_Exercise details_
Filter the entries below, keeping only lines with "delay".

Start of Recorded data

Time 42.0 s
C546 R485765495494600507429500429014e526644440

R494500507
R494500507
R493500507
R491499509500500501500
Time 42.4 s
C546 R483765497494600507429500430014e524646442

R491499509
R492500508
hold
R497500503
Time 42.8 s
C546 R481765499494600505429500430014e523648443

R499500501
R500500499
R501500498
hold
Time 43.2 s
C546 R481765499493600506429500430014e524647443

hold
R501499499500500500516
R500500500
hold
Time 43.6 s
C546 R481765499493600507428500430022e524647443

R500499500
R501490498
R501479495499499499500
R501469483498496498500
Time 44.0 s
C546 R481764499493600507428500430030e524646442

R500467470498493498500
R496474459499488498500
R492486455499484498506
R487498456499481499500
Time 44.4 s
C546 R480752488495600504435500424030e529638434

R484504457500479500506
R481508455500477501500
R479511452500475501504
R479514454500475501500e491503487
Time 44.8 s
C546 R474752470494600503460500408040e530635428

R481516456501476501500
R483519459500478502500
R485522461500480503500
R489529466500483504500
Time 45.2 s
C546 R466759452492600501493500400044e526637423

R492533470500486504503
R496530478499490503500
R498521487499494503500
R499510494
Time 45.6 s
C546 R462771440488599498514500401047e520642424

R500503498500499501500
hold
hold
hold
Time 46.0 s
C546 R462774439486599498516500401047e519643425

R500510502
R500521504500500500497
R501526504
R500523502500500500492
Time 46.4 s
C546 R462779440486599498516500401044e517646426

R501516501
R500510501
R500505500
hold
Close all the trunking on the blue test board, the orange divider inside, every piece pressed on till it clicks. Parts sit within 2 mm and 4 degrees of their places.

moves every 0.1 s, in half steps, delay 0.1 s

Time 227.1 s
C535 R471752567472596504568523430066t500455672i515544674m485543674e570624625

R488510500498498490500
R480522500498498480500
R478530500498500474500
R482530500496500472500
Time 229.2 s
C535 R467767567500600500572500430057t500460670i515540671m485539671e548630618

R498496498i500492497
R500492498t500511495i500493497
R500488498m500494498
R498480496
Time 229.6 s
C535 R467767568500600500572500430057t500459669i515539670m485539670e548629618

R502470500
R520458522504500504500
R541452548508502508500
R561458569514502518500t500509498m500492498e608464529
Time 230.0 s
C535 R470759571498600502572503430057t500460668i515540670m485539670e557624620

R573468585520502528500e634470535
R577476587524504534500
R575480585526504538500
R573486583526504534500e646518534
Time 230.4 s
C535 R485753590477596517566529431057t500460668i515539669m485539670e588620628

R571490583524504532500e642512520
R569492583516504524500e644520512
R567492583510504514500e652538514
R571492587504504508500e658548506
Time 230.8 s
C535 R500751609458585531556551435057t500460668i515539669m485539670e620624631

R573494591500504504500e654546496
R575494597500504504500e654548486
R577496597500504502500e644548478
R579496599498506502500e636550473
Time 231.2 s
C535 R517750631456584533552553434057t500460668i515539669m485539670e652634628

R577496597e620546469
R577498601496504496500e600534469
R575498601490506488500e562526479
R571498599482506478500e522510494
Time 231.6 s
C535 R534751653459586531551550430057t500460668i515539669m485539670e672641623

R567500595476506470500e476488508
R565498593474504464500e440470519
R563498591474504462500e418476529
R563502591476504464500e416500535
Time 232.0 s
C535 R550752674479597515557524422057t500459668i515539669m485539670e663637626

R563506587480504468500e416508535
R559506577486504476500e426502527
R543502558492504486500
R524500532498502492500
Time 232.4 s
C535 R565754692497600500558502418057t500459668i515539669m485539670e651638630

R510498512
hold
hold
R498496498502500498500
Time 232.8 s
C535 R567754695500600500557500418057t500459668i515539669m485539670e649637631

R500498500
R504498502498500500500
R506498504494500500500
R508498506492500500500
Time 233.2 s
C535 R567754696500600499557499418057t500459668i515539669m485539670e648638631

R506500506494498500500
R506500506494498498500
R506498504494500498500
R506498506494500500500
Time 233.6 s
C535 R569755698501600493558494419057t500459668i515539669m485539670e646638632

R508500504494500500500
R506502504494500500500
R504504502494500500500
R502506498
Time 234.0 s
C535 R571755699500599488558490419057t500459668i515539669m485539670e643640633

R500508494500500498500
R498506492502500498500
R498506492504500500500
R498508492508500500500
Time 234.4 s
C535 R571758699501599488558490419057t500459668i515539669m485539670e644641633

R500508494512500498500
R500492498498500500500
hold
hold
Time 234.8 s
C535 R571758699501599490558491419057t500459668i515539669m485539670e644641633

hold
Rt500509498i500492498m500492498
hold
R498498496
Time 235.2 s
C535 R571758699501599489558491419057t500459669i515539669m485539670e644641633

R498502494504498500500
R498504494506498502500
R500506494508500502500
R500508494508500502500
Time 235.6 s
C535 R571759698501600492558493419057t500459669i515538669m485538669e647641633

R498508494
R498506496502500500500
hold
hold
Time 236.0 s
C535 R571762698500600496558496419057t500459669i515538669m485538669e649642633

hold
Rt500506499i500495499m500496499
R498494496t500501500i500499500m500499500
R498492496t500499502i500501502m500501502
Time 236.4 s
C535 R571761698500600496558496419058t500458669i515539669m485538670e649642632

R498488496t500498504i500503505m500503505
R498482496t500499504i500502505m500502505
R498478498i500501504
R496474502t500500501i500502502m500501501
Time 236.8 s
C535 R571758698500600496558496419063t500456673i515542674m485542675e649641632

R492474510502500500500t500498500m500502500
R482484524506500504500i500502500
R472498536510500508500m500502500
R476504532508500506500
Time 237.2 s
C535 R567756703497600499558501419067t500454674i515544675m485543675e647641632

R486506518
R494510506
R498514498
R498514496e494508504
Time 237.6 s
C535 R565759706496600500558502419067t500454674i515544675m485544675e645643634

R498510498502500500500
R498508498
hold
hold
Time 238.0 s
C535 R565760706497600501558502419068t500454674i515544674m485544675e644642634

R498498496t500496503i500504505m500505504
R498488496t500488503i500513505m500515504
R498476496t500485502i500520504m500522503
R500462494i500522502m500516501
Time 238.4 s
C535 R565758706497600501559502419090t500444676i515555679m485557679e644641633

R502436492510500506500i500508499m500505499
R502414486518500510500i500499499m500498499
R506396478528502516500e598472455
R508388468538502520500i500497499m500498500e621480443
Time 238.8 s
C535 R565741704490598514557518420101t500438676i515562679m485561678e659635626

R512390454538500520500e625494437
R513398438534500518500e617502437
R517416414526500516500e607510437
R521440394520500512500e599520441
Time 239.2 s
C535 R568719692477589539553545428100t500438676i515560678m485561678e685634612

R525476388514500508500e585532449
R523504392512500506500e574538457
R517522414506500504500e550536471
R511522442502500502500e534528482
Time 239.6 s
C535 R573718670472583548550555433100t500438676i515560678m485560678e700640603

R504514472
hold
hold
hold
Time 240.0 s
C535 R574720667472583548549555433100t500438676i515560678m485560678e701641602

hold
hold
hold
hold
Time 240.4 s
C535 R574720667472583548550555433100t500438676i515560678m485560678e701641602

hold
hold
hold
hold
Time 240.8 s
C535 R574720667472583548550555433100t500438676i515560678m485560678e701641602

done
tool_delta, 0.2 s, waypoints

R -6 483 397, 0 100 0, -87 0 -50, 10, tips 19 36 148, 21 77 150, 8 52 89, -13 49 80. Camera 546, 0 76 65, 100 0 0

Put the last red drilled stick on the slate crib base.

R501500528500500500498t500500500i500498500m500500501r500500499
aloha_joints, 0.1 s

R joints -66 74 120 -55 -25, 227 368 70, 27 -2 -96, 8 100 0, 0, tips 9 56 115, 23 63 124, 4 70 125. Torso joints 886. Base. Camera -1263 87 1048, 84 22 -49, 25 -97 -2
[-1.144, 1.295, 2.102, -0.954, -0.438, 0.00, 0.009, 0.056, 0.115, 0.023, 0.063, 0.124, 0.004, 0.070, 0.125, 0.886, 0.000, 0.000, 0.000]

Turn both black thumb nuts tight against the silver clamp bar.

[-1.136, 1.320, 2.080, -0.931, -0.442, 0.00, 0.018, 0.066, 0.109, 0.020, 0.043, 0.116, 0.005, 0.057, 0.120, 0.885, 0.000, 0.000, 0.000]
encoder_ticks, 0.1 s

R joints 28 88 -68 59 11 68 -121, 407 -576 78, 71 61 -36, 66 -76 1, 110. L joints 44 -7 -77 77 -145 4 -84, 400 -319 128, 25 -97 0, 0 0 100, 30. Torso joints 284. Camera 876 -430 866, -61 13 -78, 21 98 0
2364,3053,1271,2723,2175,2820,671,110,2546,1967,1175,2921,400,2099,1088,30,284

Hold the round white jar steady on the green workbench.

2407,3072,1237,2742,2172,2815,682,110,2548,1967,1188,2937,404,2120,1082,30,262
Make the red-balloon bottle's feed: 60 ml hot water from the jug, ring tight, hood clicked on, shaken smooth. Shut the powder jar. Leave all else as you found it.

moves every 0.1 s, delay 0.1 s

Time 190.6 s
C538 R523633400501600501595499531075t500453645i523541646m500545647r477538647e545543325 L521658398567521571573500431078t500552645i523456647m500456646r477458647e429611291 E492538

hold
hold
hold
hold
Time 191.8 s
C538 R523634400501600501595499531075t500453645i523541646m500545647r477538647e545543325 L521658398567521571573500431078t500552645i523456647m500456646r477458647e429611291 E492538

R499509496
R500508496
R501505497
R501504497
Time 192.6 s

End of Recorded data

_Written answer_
moves every 0.1 s, in half steps, delay 0.1 s
moves every 0.1 s, delay 0.1 s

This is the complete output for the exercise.